From the research conducted by family experts in Singapore, they found out that the number of couples who were not married but lived together rose by 90 % from 1990 up to 2007. Currently, this number continues to increase as many around 12 % of the couples being unmarried. But the most interesting thing is one how the diverse the population which is cohabitating is. Even if the population is very large, they tend to have some common problem in that they do not concentrate on planning for any future financial expense the way married couples do.
It is no doubt that married couples face a challenge in managing their income. Sometimes they may resort to seeking non banking financial institutions such as Credit Hub Capital.
You are be asking yourself what kind of finance issues you could face? Do not worry as I have highlighted the common personal finance problems that unmarried couples in Singapore are facing today.
Separate or joint asset and account issues.
Many financial experts in Singapore usually advice unmarried couples should keep their assets separate especially in the early stage after they have decided to live together. This will not only assist in reducing conflicts for both you but will also assist in debt management such as credit cards and loans.
In the end, you have equal rights to the assets in the account if your names indicated on the account and this can be bad or good thing depending on the situation that you may be facing. You might try to face mingle with the assets and even open a joint account for your expenses such as groceries, utilities, gas, and rent. It is good that before committing your relationship, you keep your assets in separate accounts.

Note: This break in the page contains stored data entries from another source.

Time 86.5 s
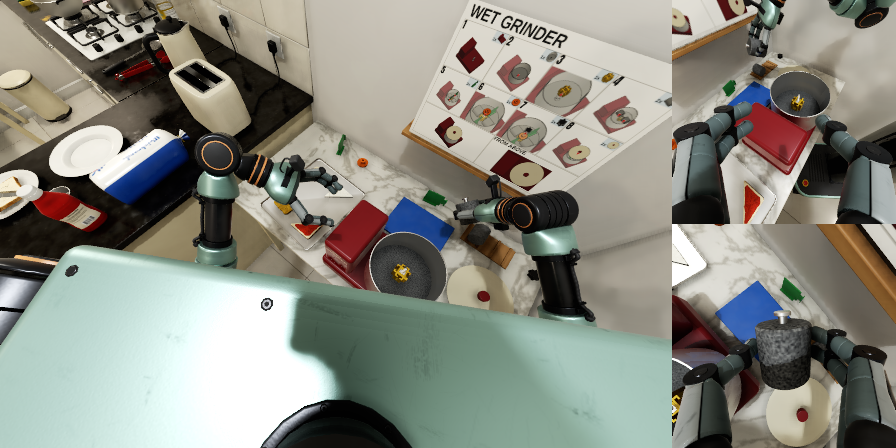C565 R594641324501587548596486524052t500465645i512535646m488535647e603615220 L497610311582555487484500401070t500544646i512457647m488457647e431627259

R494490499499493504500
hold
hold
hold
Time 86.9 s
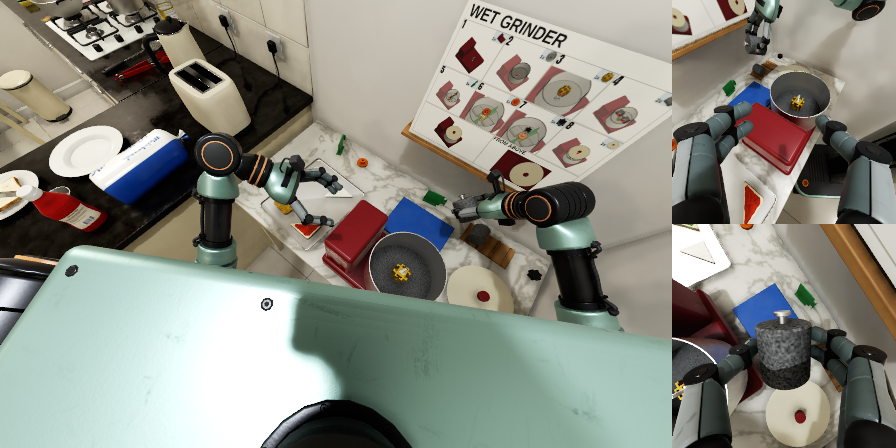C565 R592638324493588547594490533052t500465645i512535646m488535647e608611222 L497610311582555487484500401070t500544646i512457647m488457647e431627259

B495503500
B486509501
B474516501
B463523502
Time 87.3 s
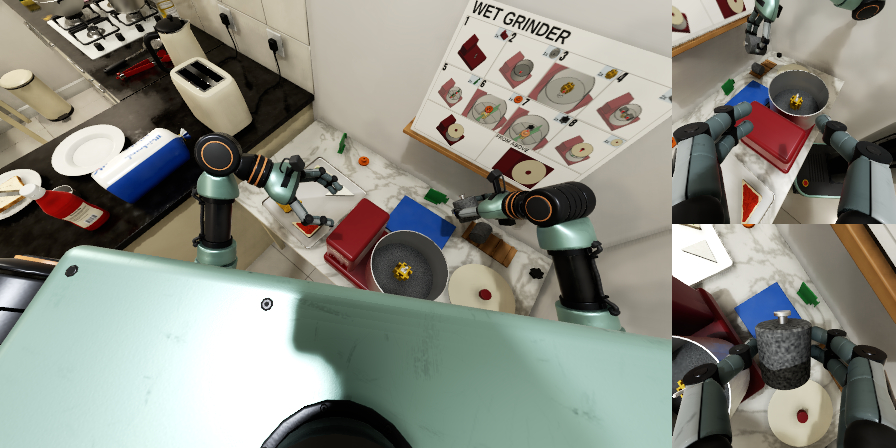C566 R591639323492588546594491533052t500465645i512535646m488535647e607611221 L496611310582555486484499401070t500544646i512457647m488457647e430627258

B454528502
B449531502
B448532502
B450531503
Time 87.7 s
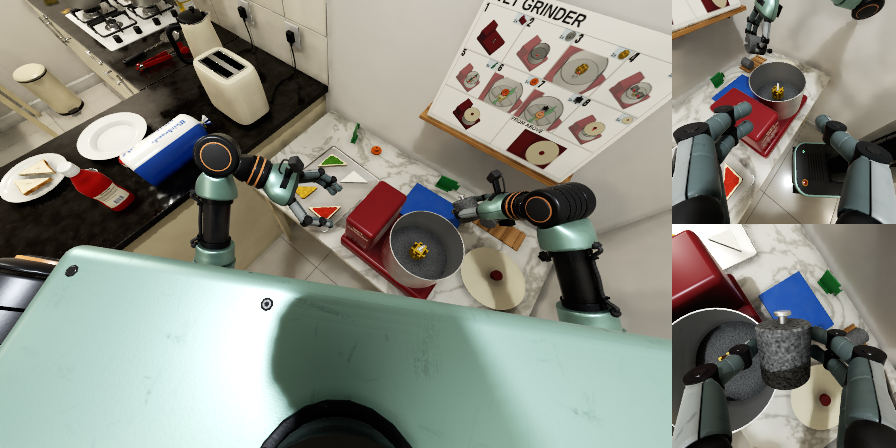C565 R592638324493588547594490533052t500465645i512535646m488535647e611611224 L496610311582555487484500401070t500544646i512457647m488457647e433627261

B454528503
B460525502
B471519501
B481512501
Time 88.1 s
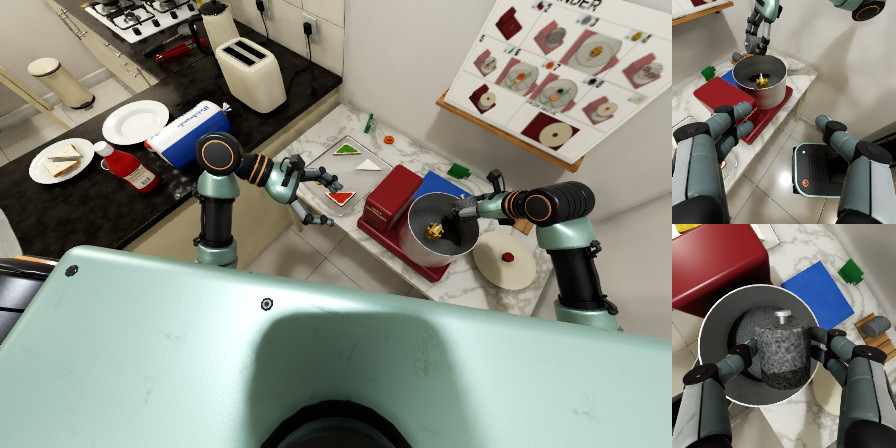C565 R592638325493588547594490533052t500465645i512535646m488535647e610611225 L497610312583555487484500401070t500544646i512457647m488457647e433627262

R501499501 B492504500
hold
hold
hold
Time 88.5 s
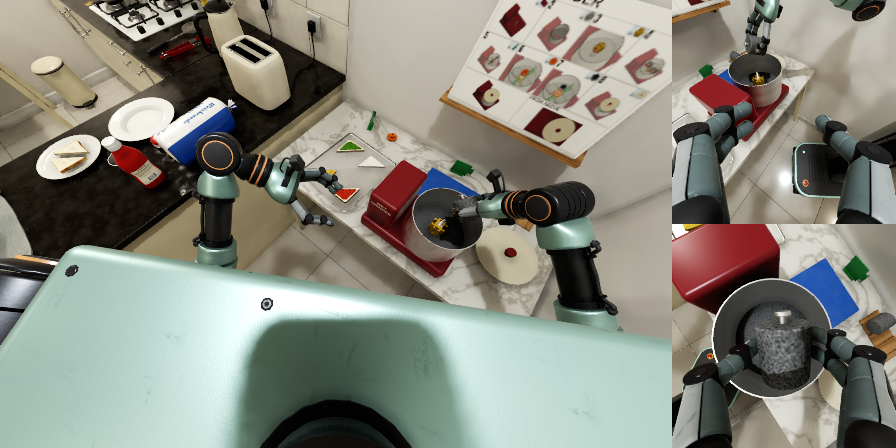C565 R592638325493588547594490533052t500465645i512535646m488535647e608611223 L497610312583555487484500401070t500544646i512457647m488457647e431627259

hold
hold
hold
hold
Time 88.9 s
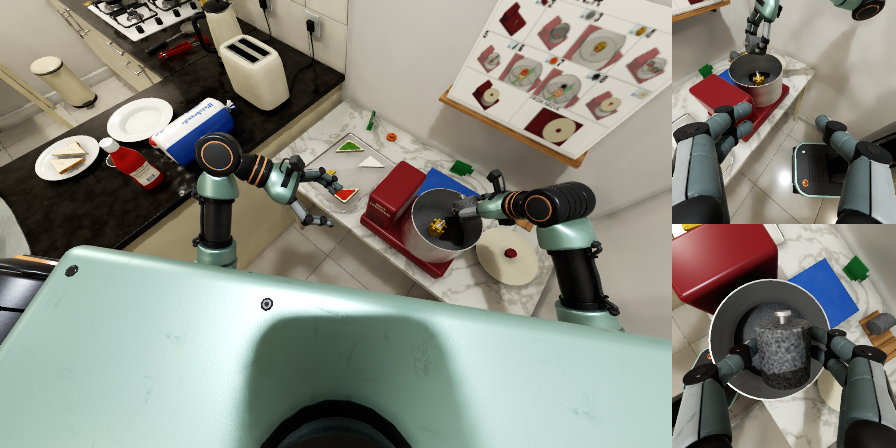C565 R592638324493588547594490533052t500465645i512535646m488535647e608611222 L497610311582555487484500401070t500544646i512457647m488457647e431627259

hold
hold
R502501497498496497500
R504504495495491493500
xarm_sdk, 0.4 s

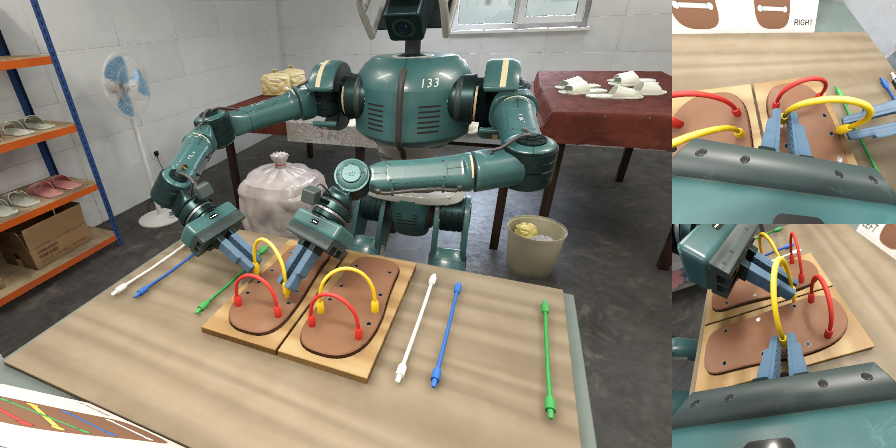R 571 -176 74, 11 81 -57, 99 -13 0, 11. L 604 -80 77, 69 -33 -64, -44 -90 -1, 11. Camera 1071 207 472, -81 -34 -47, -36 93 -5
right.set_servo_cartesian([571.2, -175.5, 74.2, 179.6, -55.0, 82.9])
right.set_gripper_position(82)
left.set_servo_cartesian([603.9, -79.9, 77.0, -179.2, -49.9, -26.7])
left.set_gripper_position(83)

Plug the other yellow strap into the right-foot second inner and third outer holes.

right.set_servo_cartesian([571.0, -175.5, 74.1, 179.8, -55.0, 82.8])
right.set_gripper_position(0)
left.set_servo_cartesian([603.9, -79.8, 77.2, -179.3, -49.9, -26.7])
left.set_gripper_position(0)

Some guidelines can assist you in managing joint financial expenses, on the other hand, keeping your assets and money separate. Some of them are:
You can maintain a separate account to keep the majority of income that you earn, but you will also open a joint account where you will both be contributing. Your contribution will depend on your agreement regarding paying these expenses. You can maintain a separate account, move them to the same bank but have free online banking features that make easy to transfer the money to the individual account.
You decide to own some properties jointly. Do not try to buy a major asset that will bear your only such as a car or house. If you decide that the assets purely belong to both of you, then it should bear both of your names.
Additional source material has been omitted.